🤖 AI Summary
To address the dual requirements of accuracy and interpretability in domain-specific (education, healthcare, law) question-answering systems, this paper proposes Text-JEPA—a dual-process framework integrating natural language understanding with formal logical reasoning for efficient and transparent end-to-end logical QA. Methodologically, it introduces a lightweight NL2FOL translation mechanism grounded in dual-system cognitive theory to map textual inputs to first-order logic (FOL); leverages the Z3 theorem prover for symbolic inference; and adopts a neuro-symbolic collaboration paradigm. A novel three-tier evaluation metric suite is further proposed to enhance both logical translation fidelity and reasoning interpretability. Experimental results demonstrate that Text-JEPA achieves accuracy comparable to large language models on domain-specific benchmarks while reducing inference overhead by over 60%, thereby effectively balancing efficiency, precision, and explainability.
📝 Abstract
Recent advances in large language models (LLMs) have significantly enhanced question-answering (QA) capabilities, particularly in open-domain contexts. However, in closed-domain scenarios such as education, healthcare, and law, users demand not only accurate answers but also transparent reasoning and explainable decision-making processes. While neural-symbolic (NeSy) frameworks have emerged as a promising solution, leveraging LLMs for natural language understanding and symbolic systems for formal reasoning, existing approaches often rely on large-scale models and exhibit inefficiencies in translating natural language into formal logic representations.

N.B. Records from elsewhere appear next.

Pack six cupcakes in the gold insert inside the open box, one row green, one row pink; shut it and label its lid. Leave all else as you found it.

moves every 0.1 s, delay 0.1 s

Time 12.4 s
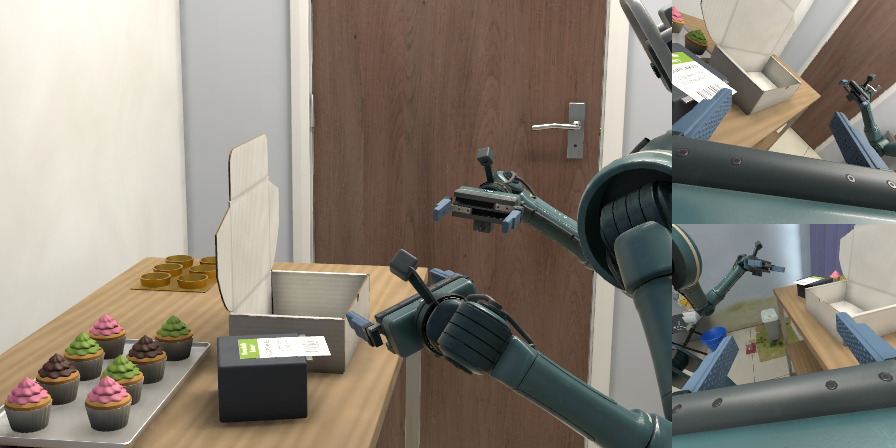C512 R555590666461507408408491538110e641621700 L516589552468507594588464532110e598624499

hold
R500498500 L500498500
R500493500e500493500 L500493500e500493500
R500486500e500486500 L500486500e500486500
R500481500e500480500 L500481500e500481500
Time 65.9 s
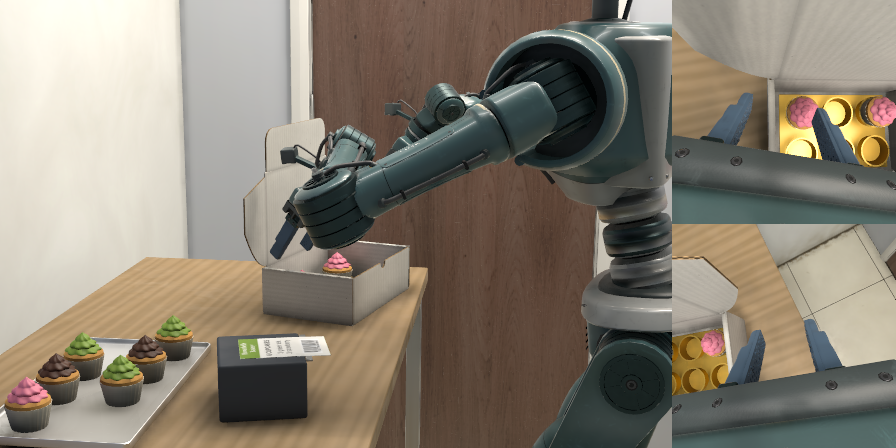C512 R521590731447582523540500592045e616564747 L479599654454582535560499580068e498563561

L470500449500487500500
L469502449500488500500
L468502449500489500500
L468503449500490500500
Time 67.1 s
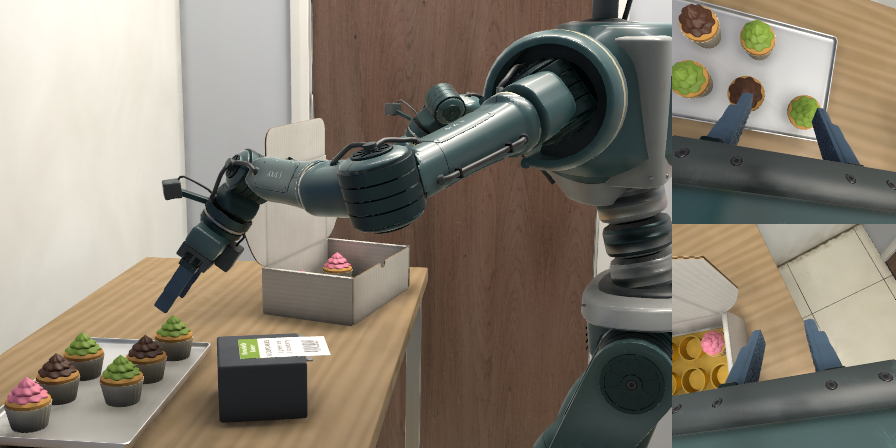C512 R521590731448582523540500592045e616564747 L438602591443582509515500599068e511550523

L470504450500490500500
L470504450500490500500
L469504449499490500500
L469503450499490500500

To address these limitations, we introduce Text-JEPA (Text-based Joint-Embedding Predictive Architecture), a lightweight yet effective framework for converting natural language into first-order logic (NL2FOL). Drawing inspiration from dual-system cognitive theory, Text-JEPA emulates System 1 by efficiently generating logic representations, while the Z3 solver operates as System 2, enabling robust logical inference. To rigorously evaluate the NL2FOL-to-reasoning pipeline, we propose a comprehensive evaluation framework comprising three custom metrics: conversion score, reasoning score, and Spearman rho score, which collectively capture the quality of logical translation and its downstream impact on reasoning accuracy.
Empirical results on domain-specific datasets demonstrate that Text-JEPA achieves competitive performance with significantly lower computational overhead compared to larger LLM-based systems. Our findings highlight the potential of structured, interpretable reasoning frameworks for building efficient and explainable QA systems in specialized domains.